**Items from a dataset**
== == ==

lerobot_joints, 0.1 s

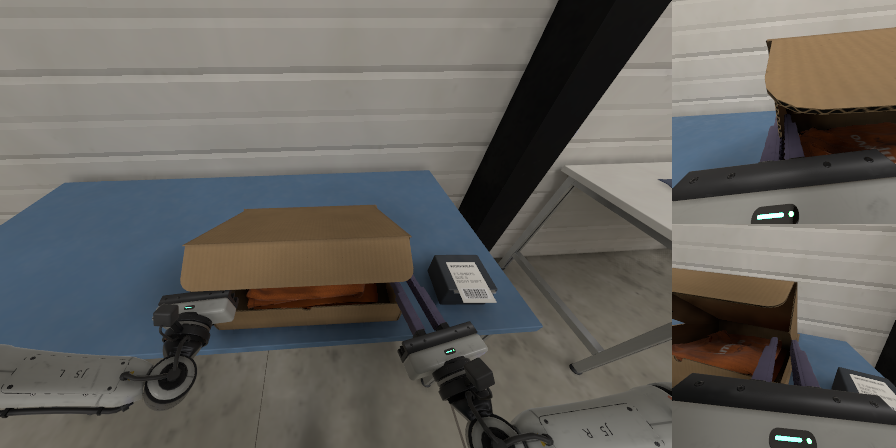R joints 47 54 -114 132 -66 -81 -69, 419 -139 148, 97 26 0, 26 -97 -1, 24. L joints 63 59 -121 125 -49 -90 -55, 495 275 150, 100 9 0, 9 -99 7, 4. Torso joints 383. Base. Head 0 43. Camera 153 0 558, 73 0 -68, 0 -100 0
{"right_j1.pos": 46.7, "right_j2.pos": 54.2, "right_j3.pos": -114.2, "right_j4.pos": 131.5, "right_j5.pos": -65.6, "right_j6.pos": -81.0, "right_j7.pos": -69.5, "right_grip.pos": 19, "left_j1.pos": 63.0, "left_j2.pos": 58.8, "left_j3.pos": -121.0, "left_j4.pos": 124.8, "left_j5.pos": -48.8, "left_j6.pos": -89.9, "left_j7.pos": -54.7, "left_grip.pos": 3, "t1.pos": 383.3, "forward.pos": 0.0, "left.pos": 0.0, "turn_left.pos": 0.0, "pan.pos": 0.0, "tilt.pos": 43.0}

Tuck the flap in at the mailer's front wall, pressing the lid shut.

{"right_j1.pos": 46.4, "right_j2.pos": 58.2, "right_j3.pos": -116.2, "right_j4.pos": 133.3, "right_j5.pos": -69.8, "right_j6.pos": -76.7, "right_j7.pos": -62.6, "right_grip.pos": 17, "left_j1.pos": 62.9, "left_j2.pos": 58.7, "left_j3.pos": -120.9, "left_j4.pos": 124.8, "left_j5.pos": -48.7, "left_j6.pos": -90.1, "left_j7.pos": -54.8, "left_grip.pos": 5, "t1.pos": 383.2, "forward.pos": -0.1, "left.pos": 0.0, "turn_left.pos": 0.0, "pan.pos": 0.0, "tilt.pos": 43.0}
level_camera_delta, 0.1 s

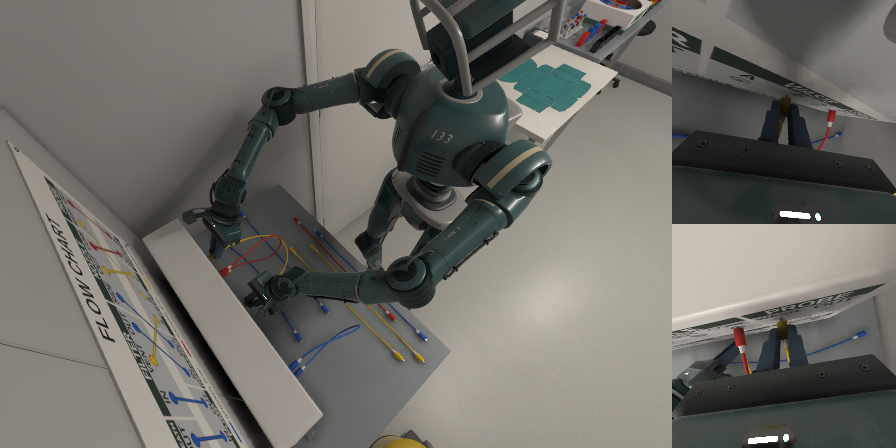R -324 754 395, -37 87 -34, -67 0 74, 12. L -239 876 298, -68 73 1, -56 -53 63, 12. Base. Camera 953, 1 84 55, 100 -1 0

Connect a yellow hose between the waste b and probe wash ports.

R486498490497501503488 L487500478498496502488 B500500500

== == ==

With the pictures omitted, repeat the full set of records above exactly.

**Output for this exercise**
lerobot_joints, 0.1 s

R joints 47 54 -114 132 -66 -81 -69, 419 -139 148, 97 26 0, 26 -97 -1, 24. L joints 63 59 -121 125 -49 -90 -55, 495 275 150, 100 9 0, 9 -99 7, 4. Torso joints 383. Base. Head 0 43. Camera 153 0 558, 73 0 -68, 0 -100 0
{"right_j1.pos": 46.7, "right_j2.pos": 54.2, "right_j3.pos": -114.2, "right_j4.pos": 131.5, "right_j5.pos": -65.6, "right_j6.pos": -81.0, "right_j7.pos": -69.5, "right_grip.pos": 19, "left_j1.pos": 63.0, "left_j2.pos": 58.8, "left_j3.pos": -121.0, "left_j4.pos": 124.8, "left_j5.pos": -48.8, "left_j6.pos": -89.9, "left_j7.pos": -54.7, "left_grip.pos": 3, "t1.pos": 383.3, "forward.pos": 0.0, "left.pos": 0.0, "turn_left.pos": 0.0, "pan.pos": 0.0, "tilt.pos": 43.0}

Tuck the flap in at the mailer's front wall, pressing the lid shut.

{"right_j1.pos": 46.4, "right_j2.pos": 58.2, "right_j3.pos": -116.2, "right_j4.pos": 133.3, "right_j5.pos": -69.8, "right_j6.pos": -76.7, "right_j7.pos": -62.6, "right_grip.pos": 17, "left_j1.pos": 62.9, "left_j2.pos": 58.7, "left_j3.pos": -120.9, "left_j4.pos": 124.8, "left_j5.pos": -48.7, "left_j6.pos": -90.1, "left_j7.pos": -54.8, "left_grip.pos": 5, "t1.pos": 383.2, "forward.pos": -0.1, "left.pos": 0.0, "turn_left.pos": 0.0, "pan.pos": 0.0, "tilt.pos": 43.0}
level_camera_delta, 0.1 s

R -324 754 395, -37 87 -34, -67 0 74, 12. L -239 876 298, -68 73 1, -56 -53 63, 12. Base. Camera 953, 1 84 55, 100 -1 0

Connect a yellow hose between the waste b and probe wash ports.

R486498490497501503488 L487500478498496502488 B500500500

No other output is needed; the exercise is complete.